The research was carried out between 2021 and 2024 in urban, peri-urban, and rural districts in Indonesia. The authors are affiliated with the University of Surakarta, Muhammadiyah University of Berau (East Kalimantan), and STIAMAK Barunawati Surabaya. Their findings matter as Indonesian local governments continue to face funding gaps, uneven development, and limited fiscal capacity under decentralization.

Why Data Integration Matters for Local Governments

Local tax revenue is a critical pillar of regional autonomy in Indonesia. District governments rely on local taxes to fund infrastructure, education, health services, and social protection programs. However, fragmented administrative systems have long limited revenue collection. Population registries, Family Card databases, and tax records often operate in isolation, making it difficult to identify potential taxpayers or accurately assess tax capacity.

This disconnect contributes to a persistent gap between potential and actual tax revenue, especially in regions with large informal economies. As digital government reforms accelerate, policymakers are increasingly looking at data integration as a way to modernize tax administration while improving transparency and planning.

How the Study Was Conducted

The researchers analyzed administrative data from three districts representing different socioeconomic conditions: one urban district, one peri-urban district, and one rural district. The dataset included:

  • More than 2.2 million individual population records
  • Around 587,000 family units
  • Approximately 1.47 million local tax accounts

The study combined quantitative analysis of tax performance data with predictive analytics and qualitative interviews with local officials. Instead of relying solely on traditional tax records, the researchers linked individual demographic data with household-level information from Family Cards, then connected these records to tax administration systems.

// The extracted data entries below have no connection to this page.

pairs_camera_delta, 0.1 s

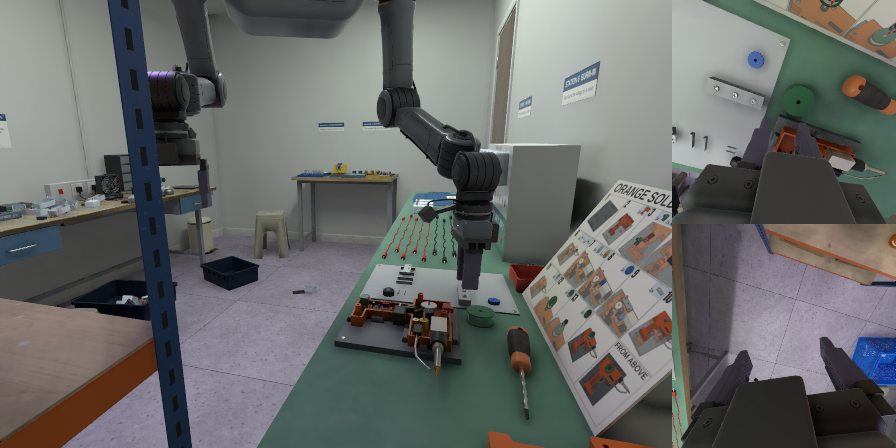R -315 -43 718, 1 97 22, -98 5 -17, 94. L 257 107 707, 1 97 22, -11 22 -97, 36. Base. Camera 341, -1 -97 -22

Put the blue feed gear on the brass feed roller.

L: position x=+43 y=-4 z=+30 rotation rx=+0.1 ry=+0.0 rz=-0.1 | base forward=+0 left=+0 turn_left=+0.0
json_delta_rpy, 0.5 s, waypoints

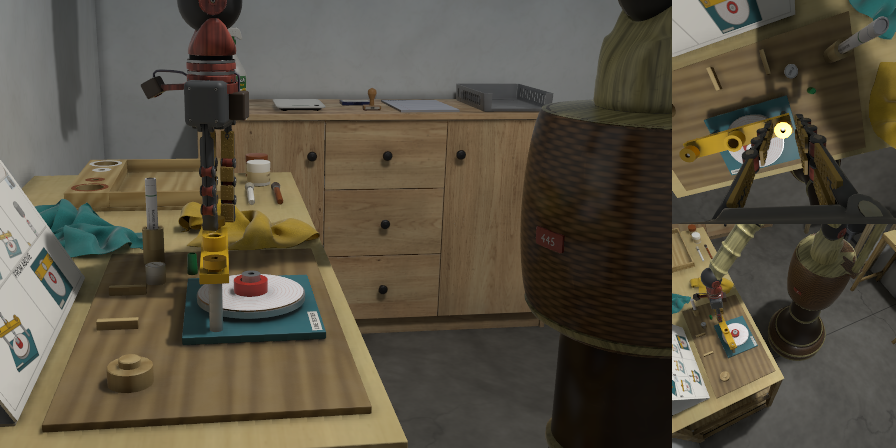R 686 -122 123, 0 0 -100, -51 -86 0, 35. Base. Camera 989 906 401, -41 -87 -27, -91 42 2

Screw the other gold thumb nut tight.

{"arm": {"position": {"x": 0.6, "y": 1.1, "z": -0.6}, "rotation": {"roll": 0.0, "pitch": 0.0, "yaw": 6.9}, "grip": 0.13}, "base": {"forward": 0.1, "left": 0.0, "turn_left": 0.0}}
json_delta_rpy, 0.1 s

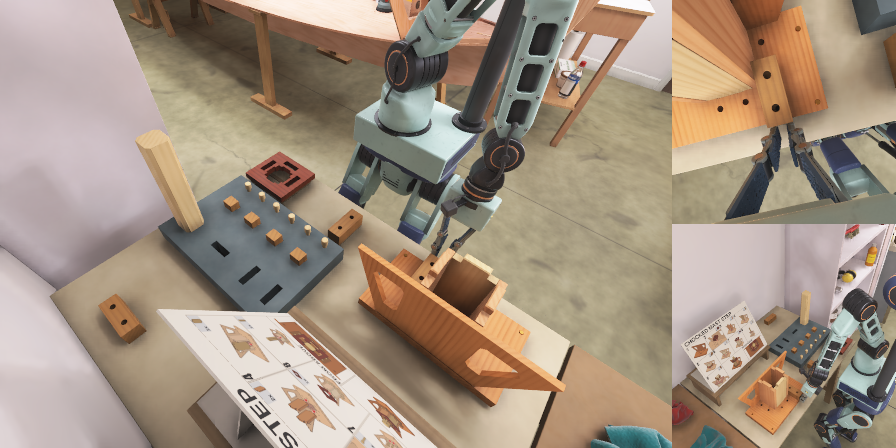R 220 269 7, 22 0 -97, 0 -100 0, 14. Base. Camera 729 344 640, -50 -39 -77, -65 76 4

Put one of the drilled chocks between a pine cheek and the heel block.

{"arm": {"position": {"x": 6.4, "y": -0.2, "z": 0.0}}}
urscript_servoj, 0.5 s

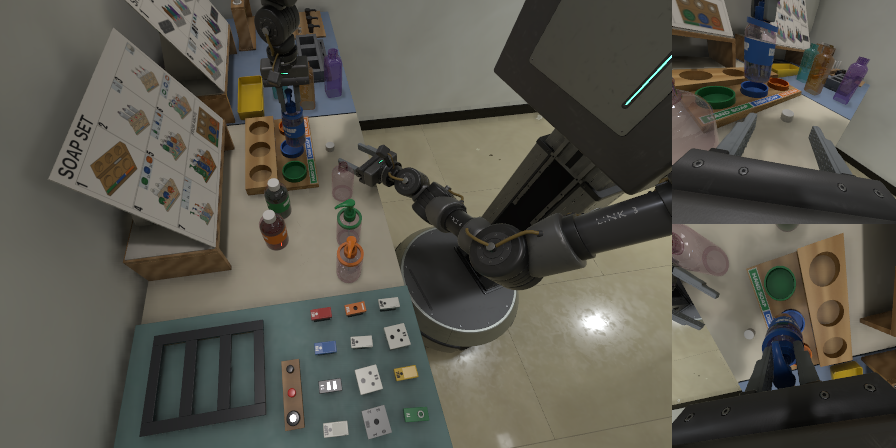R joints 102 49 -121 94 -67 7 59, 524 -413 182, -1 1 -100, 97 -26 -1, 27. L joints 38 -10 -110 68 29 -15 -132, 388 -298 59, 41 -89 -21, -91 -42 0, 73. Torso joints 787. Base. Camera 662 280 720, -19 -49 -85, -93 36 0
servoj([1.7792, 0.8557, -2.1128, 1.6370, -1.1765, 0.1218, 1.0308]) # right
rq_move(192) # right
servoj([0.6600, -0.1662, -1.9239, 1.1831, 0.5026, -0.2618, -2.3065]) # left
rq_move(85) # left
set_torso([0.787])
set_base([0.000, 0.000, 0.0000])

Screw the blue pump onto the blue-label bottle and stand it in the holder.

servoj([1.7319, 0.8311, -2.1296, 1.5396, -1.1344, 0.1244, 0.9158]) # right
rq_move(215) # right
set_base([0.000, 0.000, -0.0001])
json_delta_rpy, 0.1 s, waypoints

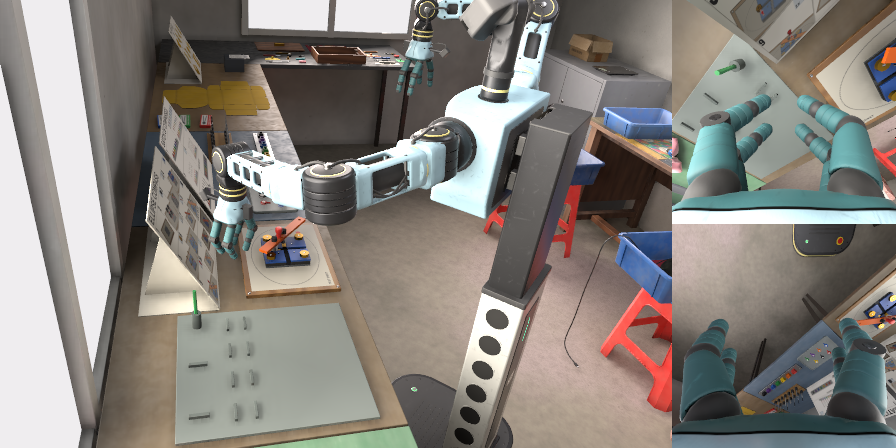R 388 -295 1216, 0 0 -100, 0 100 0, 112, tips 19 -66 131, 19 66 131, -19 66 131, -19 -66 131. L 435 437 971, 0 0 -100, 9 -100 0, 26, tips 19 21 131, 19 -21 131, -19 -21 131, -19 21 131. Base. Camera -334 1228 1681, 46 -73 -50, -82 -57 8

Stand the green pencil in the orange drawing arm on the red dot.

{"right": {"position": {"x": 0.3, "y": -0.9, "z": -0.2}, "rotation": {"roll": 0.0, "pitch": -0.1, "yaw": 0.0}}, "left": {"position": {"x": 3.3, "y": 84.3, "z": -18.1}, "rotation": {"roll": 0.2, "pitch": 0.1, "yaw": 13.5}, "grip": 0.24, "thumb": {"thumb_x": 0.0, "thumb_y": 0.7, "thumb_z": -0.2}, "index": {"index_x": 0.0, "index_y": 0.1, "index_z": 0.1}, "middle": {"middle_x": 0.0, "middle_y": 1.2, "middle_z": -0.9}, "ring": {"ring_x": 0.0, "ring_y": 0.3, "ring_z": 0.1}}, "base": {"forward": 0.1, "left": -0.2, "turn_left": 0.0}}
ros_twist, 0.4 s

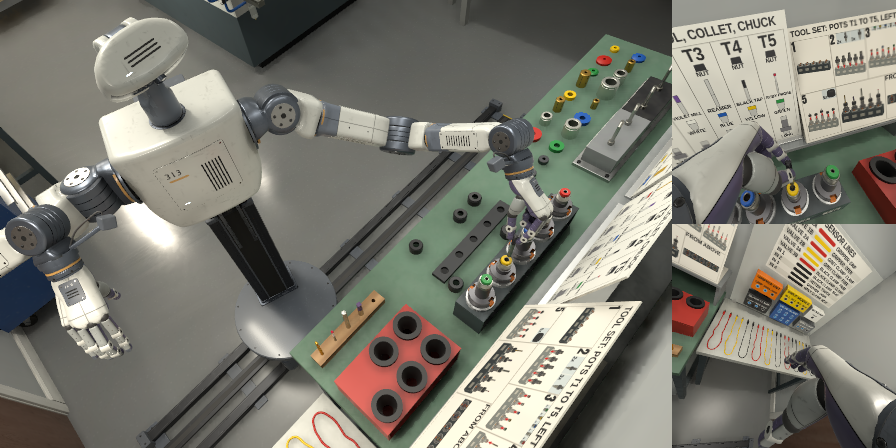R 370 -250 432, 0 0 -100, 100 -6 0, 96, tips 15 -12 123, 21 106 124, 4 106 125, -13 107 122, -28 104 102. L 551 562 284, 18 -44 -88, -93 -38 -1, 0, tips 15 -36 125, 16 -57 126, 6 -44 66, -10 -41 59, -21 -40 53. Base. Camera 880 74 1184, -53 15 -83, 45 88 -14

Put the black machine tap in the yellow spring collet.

Advanced analytics were used to assess tax compliance patterns, identify unregistered taxpayers, and predict payment behavior. The approach allowed local governments to view taxpayers not just as individuals, but as members of households with specific socioeconomic characteristics.

Key Findings: Higher Revenue, Better Compliance

The results show clear and measurable benefits from integrating population and Family Card data into local tax systems.

Across the three districts studied:

  • Tax compliance rates increased by 23–31 percent
  • The registered taxpayer base expanded by 18–26 percent
  • Total local tax revenue grew by up to 48.3 percent
  • Administrative collection costs fell by 35–42 percent
  • Revenue forecasting accuracy improved from about 68 percent to 89 percent

In practical terms, one urban district saw tax revenue rise from roughly IDR 487 billion to IDR 723 billion after integration. Similar growth patterns were observed in peri-urban and rural areas, indicating that the benefits are not limited to large cities.

Predictive Analytics Strengthen Tax Administration

A notable contribution of the study is its use of predictive analytics to support tax administration. By applying machine learning models to integrated datasets, the researchers achieved 84–85 percent accuracy in identifying potential taxpayers and predicting payment behavior.

Household-level variables derived from Family Card data—such as education level, occupation, asset ownership, and number of working family members—accounted for more than 40 percent of the model’s predictive power. This confirms that household data adds substantial value beyond standard tax records.

According to the authors, predictive tools enable local governments to move away from broad, inefficient enforcement strategies toward more targeted and preventive approaches.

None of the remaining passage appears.